Although the heat of the summer is on, zucchini are in full swing, and I’ve been baking them quite often. This new recipe is a homestyle favorite, combining rice, baby bellas, zucchini, onions, and cream sauce. It’s super simple and perfect for that massive crop of fresh zucchini.
Wanna head straight to the recipe? Scroll to the bottom of this page.
I, like many of you most likely, am in a complete daze. This daze is turning into disbelief and mild anxiety and a moderate sadness about the state of our world. I read an excellent article in New York Times a few weeks ago from a mom, married with two young kids, who still has her job, her husband also still has his job, and her family is healthy. Everything’s going well on the outside, aside from, you know, our world, Coronavirus, racism, our president, and even though things in her life are seemingly great, she described her life as completely numb.
Oh man, that rings true. It hit me to the core. Numb.
Work is busier than it has ever been – sun up to sun down, 7 days a week, I’m at this computer, working, coming up with ways to save my hands from typing, and convincing myself that I still need enough energy to type this blog.
My marriage is rock solid, I mean could not be better. We can afford our lifestyle. Groceries and every single thing I need comes to my house, for goodness sake. My dog is healthy, I’m healthy, my husband’s healthy, my friends and family are healthy.
And yet. Our world. It’s making me so incredibly numb.
It’s like the shock of 2016’s election all over again. The complete and total disbelief. It’s just been building this whole damn year. And now here we are, heat of the summer, and I have no clue when life will get better.
So I take a lot of savasanas. A lot. For those not into yoga, that means lying down, on the floor, in total silence, with little movement, watching the breath. I’ve talked about this recently, saying that I sit a lot. “Sit” can mean meditation for many, but really, it’s just sitting for me. My minutes in meditation are less and less these days, which might actually be one of the other reasons of so much anxiety.
The savanasas help. I encourage you to try. I probably spend an hour a day now in savasana. It’s my only form of yoga these days. Doing a sun salutation just seems like a total joke.
I wasn’t as depressed until this weekend. My husband has made the excellent decision that we’d pick up our weekly date nights again, even though neither of us go into any public places. This form of our date nights means driving around to areas of Fort Worth that we don’t know. It’s been a lot of fun. I’ve lived here for about 9 years now, and most of this city I don’t know at all.
So we’ve been going into the outskirts, and on Sunday, we went west, to my suggestion, and didn’t realize it, but we ended up in Weatherford.
And holy shit.
I don’t go to Weatherford, I’m sure it’s great, but it’s like 30 minutes west of here, and I’m a city gal. Fort Worth is small enough, I don’t want anything smaller. So I’m completely unaware of the more rural areas of our world.

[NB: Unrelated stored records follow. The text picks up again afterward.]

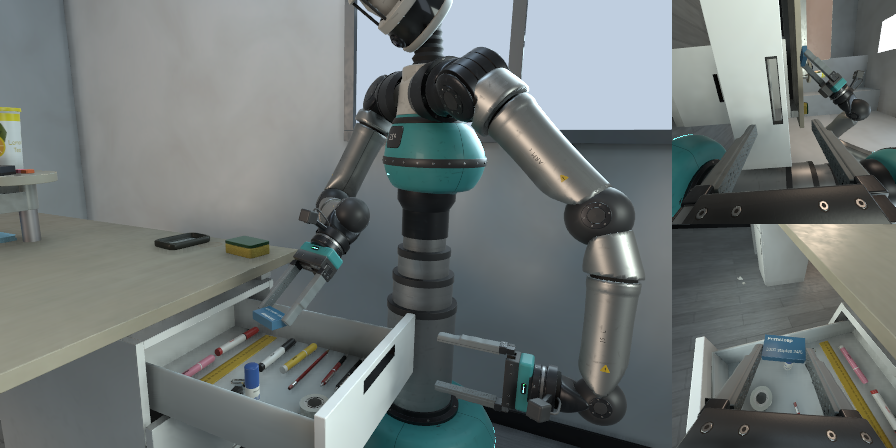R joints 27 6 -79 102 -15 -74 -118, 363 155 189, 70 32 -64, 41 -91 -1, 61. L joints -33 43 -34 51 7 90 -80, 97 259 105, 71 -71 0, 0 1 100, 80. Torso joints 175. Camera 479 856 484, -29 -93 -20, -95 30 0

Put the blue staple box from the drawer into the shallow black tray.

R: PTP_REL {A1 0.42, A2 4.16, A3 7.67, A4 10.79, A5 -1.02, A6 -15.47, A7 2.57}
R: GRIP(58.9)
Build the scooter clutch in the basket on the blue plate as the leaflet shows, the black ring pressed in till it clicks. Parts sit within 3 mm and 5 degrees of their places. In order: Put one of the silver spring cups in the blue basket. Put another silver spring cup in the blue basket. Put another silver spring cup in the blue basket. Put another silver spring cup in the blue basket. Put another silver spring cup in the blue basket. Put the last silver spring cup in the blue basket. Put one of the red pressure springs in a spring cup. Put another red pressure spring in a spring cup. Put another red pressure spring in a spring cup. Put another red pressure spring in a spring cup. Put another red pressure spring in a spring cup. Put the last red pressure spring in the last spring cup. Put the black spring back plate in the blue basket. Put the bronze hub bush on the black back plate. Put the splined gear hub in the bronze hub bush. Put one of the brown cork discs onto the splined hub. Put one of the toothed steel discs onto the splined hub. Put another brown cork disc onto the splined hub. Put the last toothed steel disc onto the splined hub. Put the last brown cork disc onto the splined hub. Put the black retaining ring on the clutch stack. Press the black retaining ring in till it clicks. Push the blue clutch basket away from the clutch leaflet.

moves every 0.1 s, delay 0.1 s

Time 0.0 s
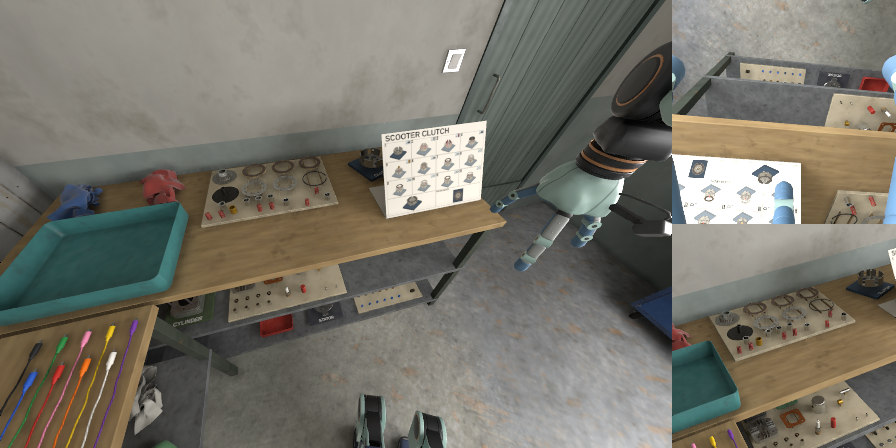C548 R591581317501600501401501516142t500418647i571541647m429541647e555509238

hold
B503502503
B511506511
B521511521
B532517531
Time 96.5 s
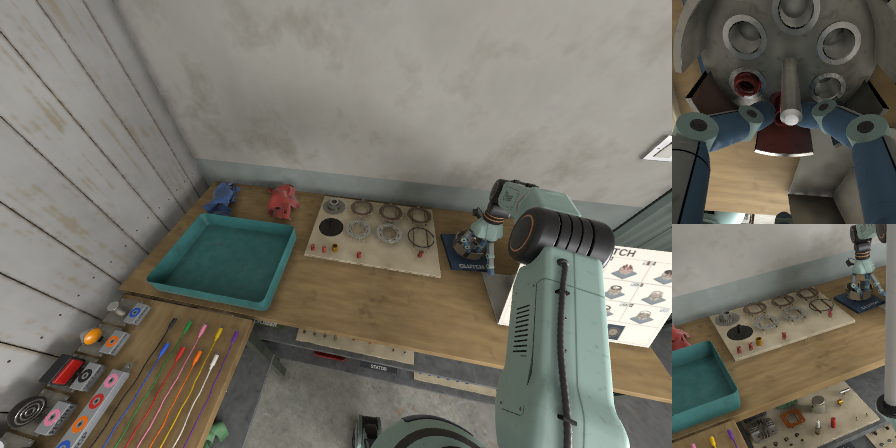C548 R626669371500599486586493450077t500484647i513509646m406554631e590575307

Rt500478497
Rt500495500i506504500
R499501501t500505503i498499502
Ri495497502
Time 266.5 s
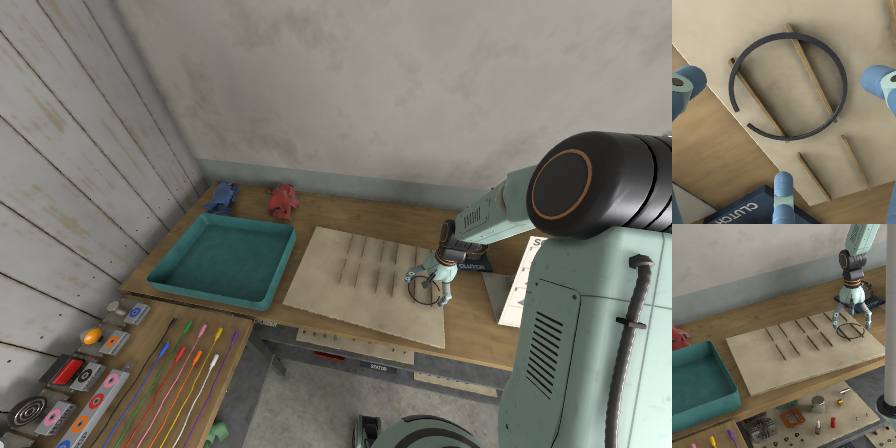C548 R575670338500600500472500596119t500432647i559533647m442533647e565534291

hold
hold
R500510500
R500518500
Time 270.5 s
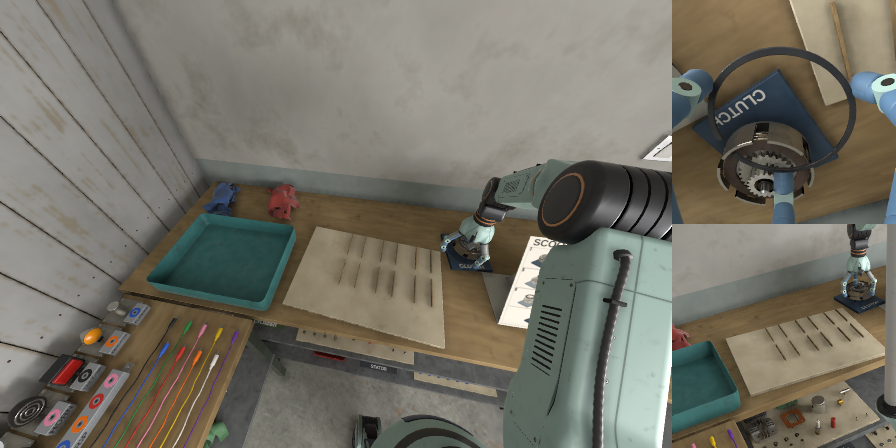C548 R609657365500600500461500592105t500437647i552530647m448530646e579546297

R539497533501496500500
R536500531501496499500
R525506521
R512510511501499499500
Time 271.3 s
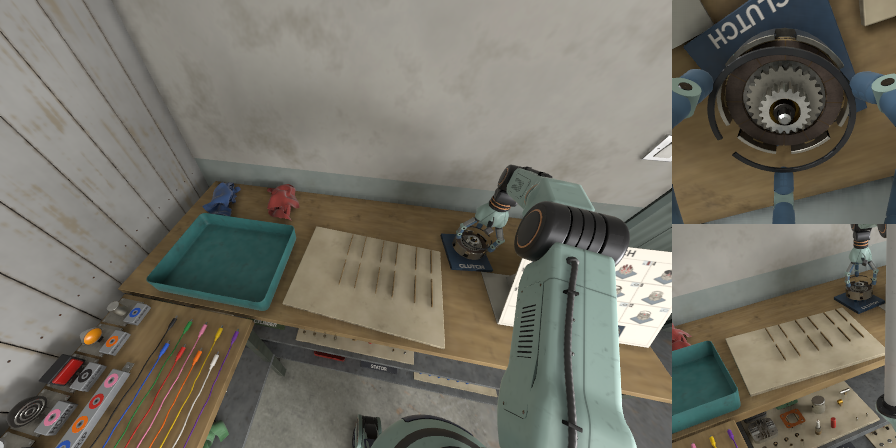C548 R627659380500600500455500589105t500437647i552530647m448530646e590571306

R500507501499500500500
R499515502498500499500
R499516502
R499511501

And Weatherford. Dammit. We ended up in some neighborhood of nice, mostly well-kept homes, near a lake, and house after house after house had a Trump sign, banner, or flag in the front yard.

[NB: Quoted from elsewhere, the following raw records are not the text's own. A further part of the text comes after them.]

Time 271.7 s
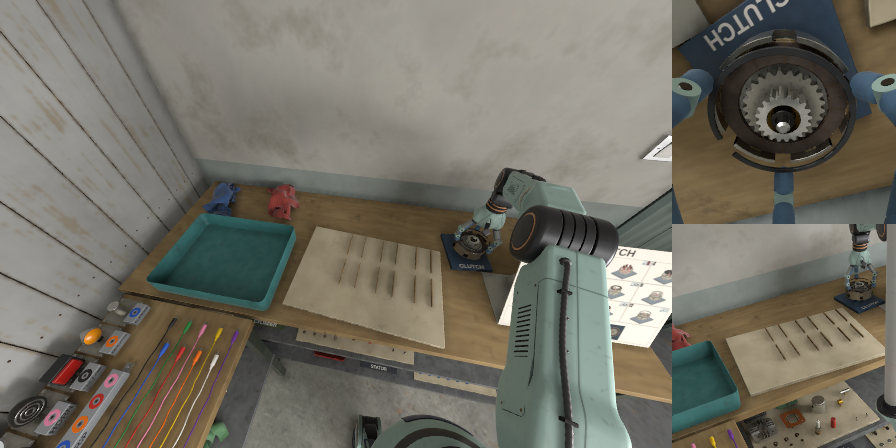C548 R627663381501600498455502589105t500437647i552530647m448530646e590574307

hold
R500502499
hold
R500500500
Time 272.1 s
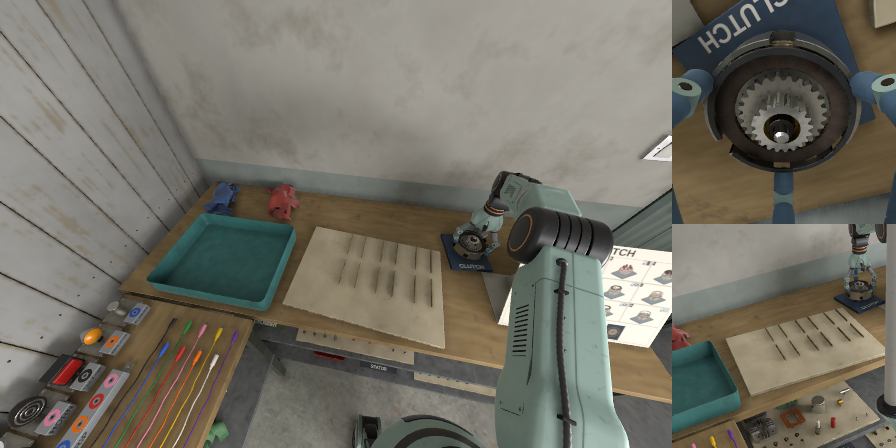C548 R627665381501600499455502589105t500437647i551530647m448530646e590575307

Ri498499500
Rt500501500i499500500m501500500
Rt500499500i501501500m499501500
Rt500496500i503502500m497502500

I mean, there were probably 100.
I almost cried.
I got so upset that we had to leave. I’m still upset. My breath is short right now, like it’s hard to breathe, and I’m sweating, and anything could make me burst into tears.
I had no idea. Just like in 2016. I had no freaking idea people supported him. I mean, for real. Write down all his good qualities and all his bad qualities on one piece of paper and tell me.
What the hell is going on.
I don’t mean to get so political on here, and really, I don’t see this as political. We have a dictator in office and he’s convinced small town America to be on his side. What the fuck is he doing for small town America? How is this happening?
So, savasana. It’s all I got. Maybe it’s all you got, too. Maybe you’re here with me, and for a second, we can close our eyes and breathe deep together.
And we can hold the fuck on and hope that someday soon life will look a little kinder.